Thoughts By England Given

Every Remembrance Sunday I make a point of looking through an old photo album I have stored on my computer. When I was in high school I was lucky enough to go on a trip to the Belgian/French border to see the battlefields of the First World War. Though looking at endless war graves isn't every 15-year-old's cup of tea, the trip was particularly special for me as there was one monument I wanted to see.

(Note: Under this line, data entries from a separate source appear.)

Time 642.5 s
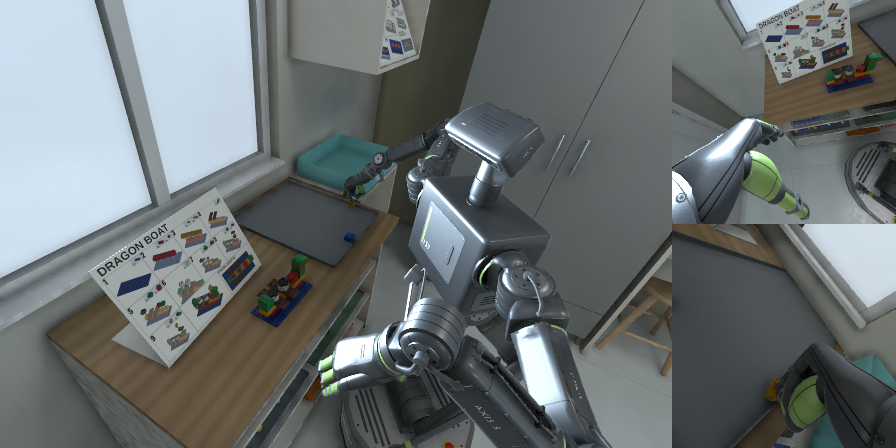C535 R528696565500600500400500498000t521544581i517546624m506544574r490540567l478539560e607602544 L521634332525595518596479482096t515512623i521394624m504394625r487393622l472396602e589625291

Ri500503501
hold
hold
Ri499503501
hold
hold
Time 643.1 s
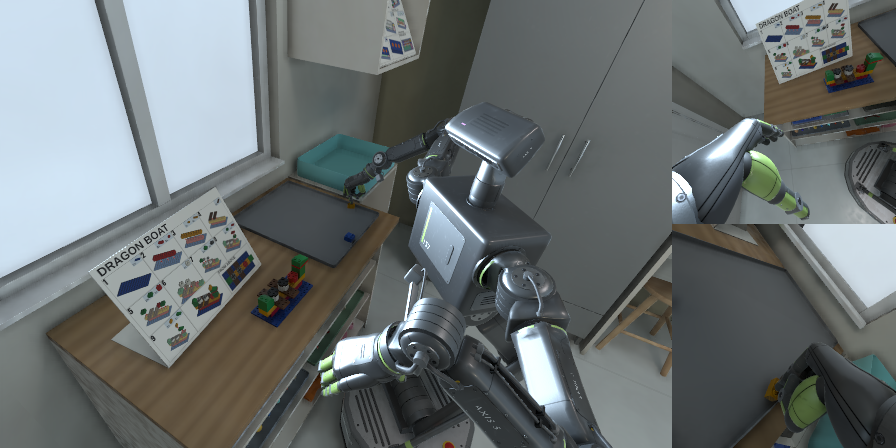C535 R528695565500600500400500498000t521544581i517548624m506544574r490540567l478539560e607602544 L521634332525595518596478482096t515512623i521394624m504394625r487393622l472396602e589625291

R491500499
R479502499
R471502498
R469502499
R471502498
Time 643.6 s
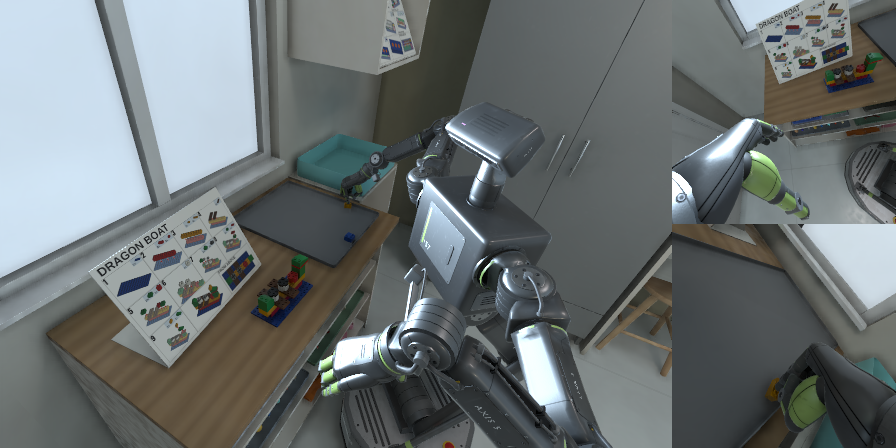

My mum's been putting together our family tree over the last 10 years, and tracing our involvement in the war. John Hind, my great uncle on my mum's side, died on the Somme in the Battle of the Ancre on the 14th November 1916. Conditions were described as horrendous, with soldiers literally drowning in the mud. John was one of the thousands of soldiers whose bodies were never recovered. Records suggest that he survived the worst of the battle but died consolidating the ground his Battalion had made, most likely from shelling.

It was difficult to appreciate at the time, but I can remember approaching the panel on which John's name is recorded at the Thiepval Memorial to the Missing of the Somme. I recall being very conscious that I was the first person from our family to visit the site - and while John was never buried, it's fills me with so much sadness to think of a 19-year-old lost to war and waiting almost 90 years to know someone from back home came. I can remember hearing my friends chatting amongst the aisles of the monument, obviously numbed by the sheer amount of graves we'd seen that week, while I had a few minutes to reflect.

It's my intention to go back one day and show my mum. I think it would be really important to her.


The Soldier

If I should die, think only this of me;       
 
That there's some corner of a foreign field       
That is for ever England. There shall be  
In that rich earth a richer dust concealed;        
A dust whom England bore, shaped, made aware,                  
 
Gave, once, her flowers to love, her ways to roam,        
A body of England's breathing English air,          
 
Washed by the rivers, blest by suns of home.    

  And think, this heart, all evil shed away,  
A pulse in the eternal mind, no less          
   
Gives somewhere back the thoughts by England given;        
Her sights and sounds; dreams happy as her day;          

  And laughter, learnt of friends; and gentleness,
    In hearts at peace, under an English heaven.